(b) Corrective justice may be commanded by legal justice, for the judge may intend the punishment for the sake of the common good, as well as of the individual who has been injured.

1708. Different Species of Justice in One Act.—Different species of justice may be present in one and the same act. (a) The same act may be elicited by one kind of justice and commanded by another kind of justice (see 56 sqq.), as in the examples given just above of vindicative justice. (b) The same act may be elicited by two kinds of justice, as when a debt is owed both in virtue of commutative and of distributive justice. Some think an example of this is found in the payment of government employees, for payment is made by distribution from common funds (distributive justice), and it is owed for services contracted for (commutative justice). But it seems more correct to say that wages for services given the community are due in commutative justice rather than in distributive justice; for in the former justice equality is between what is given and what is received, in the latter between the proportion received by one and the proportion received by another, and government salaries should be paid on the basis of value received in service (see 1704, 1755, 1767).

1709. The Object of Justice.—The function of a moral virtue is to direct according to moderation all those things that are subject to the free will of man, and can be regulated by reason, namely, the actions of man and the external things of which he makes use.

(a) The actions of man can be understood either in a wide sense, so as to include both those internal affections that are accompanied by notable bodily changes (the passions, such as anger, sadness), and those actions that do not so strongly act upon the body (operations). Every virtue has for its object action in the wide sense, for virtue is defined as a habit that makes the agent good and his action good; but not every virtue has action in the strict sense for its object, since the virtues of fortitude and temperance regulate, not the operations, but the passions.
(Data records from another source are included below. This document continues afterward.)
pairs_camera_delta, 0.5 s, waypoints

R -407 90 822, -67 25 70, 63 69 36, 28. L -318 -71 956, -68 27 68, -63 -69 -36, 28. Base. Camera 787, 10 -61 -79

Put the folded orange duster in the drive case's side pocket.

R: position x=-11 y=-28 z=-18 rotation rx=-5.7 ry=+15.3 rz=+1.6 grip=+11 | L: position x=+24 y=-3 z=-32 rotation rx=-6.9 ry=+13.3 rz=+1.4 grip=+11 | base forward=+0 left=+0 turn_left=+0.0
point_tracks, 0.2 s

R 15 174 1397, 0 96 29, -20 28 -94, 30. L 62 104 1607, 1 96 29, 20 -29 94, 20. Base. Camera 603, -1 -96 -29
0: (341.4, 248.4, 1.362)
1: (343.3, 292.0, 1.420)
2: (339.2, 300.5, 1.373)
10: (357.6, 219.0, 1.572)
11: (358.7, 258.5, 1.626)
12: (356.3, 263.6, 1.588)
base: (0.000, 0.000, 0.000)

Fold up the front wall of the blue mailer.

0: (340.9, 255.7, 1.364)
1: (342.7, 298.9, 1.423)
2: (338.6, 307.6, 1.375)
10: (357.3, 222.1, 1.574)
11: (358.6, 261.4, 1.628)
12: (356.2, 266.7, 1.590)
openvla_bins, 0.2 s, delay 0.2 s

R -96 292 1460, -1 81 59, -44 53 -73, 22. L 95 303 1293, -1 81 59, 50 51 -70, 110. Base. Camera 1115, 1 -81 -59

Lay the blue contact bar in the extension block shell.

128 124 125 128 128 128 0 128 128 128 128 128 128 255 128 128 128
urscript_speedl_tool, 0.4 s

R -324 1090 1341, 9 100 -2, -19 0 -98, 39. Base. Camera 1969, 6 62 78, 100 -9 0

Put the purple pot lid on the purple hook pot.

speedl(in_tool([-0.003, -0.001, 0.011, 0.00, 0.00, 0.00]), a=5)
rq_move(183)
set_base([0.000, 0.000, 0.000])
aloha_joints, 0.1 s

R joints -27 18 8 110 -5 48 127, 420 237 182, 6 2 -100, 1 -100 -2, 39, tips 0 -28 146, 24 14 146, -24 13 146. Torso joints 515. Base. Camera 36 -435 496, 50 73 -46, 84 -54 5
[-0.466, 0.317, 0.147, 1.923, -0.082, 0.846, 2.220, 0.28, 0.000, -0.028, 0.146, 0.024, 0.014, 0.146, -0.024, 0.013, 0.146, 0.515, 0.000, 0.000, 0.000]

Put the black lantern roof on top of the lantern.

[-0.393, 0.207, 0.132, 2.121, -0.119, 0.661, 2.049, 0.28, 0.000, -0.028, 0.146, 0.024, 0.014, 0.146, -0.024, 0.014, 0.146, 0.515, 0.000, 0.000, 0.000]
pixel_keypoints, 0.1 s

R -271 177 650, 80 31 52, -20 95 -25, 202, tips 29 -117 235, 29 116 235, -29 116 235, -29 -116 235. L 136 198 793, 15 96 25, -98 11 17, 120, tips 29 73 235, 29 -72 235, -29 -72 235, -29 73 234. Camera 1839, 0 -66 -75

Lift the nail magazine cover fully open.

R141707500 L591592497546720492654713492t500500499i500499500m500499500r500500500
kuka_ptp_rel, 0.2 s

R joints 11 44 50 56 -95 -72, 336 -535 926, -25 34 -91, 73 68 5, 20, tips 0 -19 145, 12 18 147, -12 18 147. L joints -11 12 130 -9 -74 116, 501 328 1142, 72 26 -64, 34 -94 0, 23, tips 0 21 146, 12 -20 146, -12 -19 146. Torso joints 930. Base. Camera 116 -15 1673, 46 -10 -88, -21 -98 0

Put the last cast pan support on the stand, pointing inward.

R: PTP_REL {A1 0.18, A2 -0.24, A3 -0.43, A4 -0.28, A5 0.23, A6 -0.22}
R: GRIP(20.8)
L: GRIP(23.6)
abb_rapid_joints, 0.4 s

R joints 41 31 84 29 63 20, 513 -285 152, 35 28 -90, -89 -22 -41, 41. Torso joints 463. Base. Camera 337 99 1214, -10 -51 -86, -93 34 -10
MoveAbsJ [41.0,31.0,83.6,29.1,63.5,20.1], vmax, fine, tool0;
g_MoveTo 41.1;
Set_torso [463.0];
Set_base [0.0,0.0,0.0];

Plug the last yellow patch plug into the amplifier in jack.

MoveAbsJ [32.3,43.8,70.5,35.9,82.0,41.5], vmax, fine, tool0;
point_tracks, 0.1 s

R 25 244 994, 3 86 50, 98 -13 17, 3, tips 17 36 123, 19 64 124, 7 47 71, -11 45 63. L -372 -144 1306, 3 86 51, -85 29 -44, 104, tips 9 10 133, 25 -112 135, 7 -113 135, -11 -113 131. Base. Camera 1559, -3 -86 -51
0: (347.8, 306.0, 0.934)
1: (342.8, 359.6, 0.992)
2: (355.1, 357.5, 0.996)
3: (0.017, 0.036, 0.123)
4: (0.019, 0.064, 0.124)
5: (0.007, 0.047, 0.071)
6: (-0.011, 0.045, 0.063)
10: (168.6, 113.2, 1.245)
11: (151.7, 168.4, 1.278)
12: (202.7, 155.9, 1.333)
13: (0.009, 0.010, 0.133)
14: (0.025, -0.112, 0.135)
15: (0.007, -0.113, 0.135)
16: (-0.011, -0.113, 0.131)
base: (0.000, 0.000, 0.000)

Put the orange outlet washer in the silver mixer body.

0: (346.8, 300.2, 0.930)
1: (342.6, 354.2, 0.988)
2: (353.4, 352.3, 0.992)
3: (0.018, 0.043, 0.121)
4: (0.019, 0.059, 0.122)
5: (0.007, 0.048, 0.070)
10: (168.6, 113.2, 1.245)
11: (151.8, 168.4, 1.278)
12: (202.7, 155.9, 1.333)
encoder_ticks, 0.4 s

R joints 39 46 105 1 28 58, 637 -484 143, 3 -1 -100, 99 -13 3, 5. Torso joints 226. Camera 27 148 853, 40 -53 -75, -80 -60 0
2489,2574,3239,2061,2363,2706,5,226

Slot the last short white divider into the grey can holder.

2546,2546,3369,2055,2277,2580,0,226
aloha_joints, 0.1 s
(b) Operations are of two kinds, namely, internal, by which men do not communicate with one another (such as thoughts and desires), and external, by which men communicate with one another. These latter either have to do with external things (such as land, houses, money, produce, etc.), and we then have such operations as loan, sale, lease and other contracts, or no external thing is introduced, and we have such operations as honor, praise, calumny, etc. All the moral virtues have to do with the internal operation of choice, for virtue is a good election of the will; but there is this difference between justice and the other moral virtues, that fortitude and temperance merely dispose the intellectual appetite for a good choice by the regulation they give to the sensitive appetite, while justice has for its proper act to choose well the means for moderating external operations. As for external operations themselves, these are the objects of justice, but not of the other two moral virtues.

1710. The purpose of the other moral virtues is to regulate man in himself; for the passions that are moderated by fortitude and temperance (such as fear and desire) affect primarily their subject and not other persons. The purpose of justice, on the contrary, is to regulate man in his relations to others; for external operations and things directly affect others, either helping or injuring them, But both the passions and external operations have effects and consequent ends that give them new relationships, and hence we may distinguish between the primary object to which a virtue tends directly, and the secondary object to which it tends only indirectly on account of the effects of the primary object.

(a) The primary object of justice is external operations and external things; the primary object of fortitude and temperance is the passions, for justice seeks the good of others, whereas fortitude and temperance seek the good of the agent.

(b) The secondary object of justice is the passions, whenever its principal object cannot be easily regulated without regulation of the passions. Thus, when lust urges to the injustice of adultery or avarice to the injustice of denial of payment due, justice calls on the virtue of temperance or liberality, as the case may be, to moderate the passion opposed to it. Similarly, the secondary object of fortitude and temperance may be external operations, whenever the effect on the subject of the principal object (i.e., the passions) has reactions in reference to other persons. Thus, if fear is moderated by fortitude and desire by temperance, these virtues have external consequences such as combat against evil, abstinence from food or drink that belongs to others; but if anger is immoderate, it may lead to unjust attack, and if desire is immoderate, it may lead to the injustice of theft of food or drink.

1711. The Golden Mean of Virtue.—The golden mean of virtue is not the same in all the moral virtues (see 154).

(a) Thus, fortitude and temperance regulate the passions for the benefit of their subject, that he may avoid in them the extremes of excess and defect. Hence, the middle way they follow must be determined by reason from a consideration of the subject and his circumstances (the mean of reason), and so will vary with different subjects and with individual cases. Thus, in the matter of temperance it is an old saying that what is one man’s meat is another man’s poison. It would be absurd to say, therefore, that there is only one middle way of temperance, and that all persons must conform to the same rule as to quality and quantity of food and the time and manner of eating and drinking. On the contrary, the rule here must suit the subject, and that will be moderate which agrees with the health, appetite, duties, manner of life, etc., of the person.